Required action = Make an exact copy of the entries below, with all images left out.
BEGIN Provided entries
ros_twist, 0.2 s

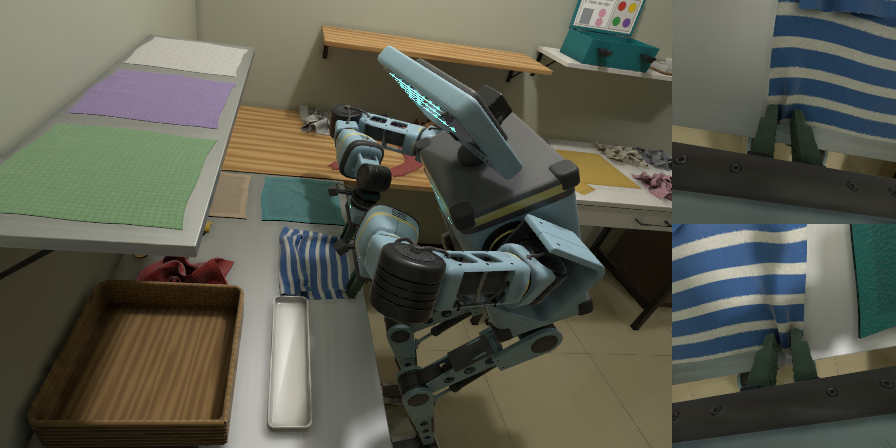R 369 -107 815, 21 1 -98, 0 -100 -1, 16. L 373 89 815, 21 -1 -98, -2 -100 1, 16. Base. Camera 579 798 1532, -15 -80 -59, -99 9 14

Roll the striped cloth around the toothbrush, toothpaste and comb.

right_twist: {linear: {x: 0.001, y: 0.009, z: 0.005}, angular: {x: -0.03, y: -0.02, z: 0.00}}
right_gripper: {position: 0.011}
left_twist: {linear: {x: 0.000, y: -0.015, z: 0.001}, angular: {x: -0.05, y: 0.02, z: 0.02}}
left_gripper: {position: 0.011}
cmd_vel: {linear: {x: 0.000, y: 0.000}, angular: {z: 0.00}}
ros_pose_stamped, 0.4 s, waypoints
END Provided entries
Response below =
ros_twist, 0.2 s

R 369 -107 815, 21 1 -98, 0 -100 -1, 16. L 373 89 815, 21 -1 -98, -2 -100 1, 16. Base. Camera 579 798 1532, -15 -80 -59, -99 9 14

Roll the striped cloth around the toothbrush, toothpaste and comb.

right_twist: {linear: {x: 0.001, y: 0.009, z: 0.005}, angular: {x: -0.03, y: -0.02, z: 0.00}}
right_gripper: {position: 0.011}
left_twist: {linear: {x: 0.000, y: -0.015, z: 0.001}, angular: {x: -0.05, y: 0.02, z: 0.02}}
left_gripper: {position: 0.011}
cmd_vel: {linear: {x: 0.000, y: 0.000}, angular: {z: 0.00}}
ros_pose_stamped, 0.4 s, waypoints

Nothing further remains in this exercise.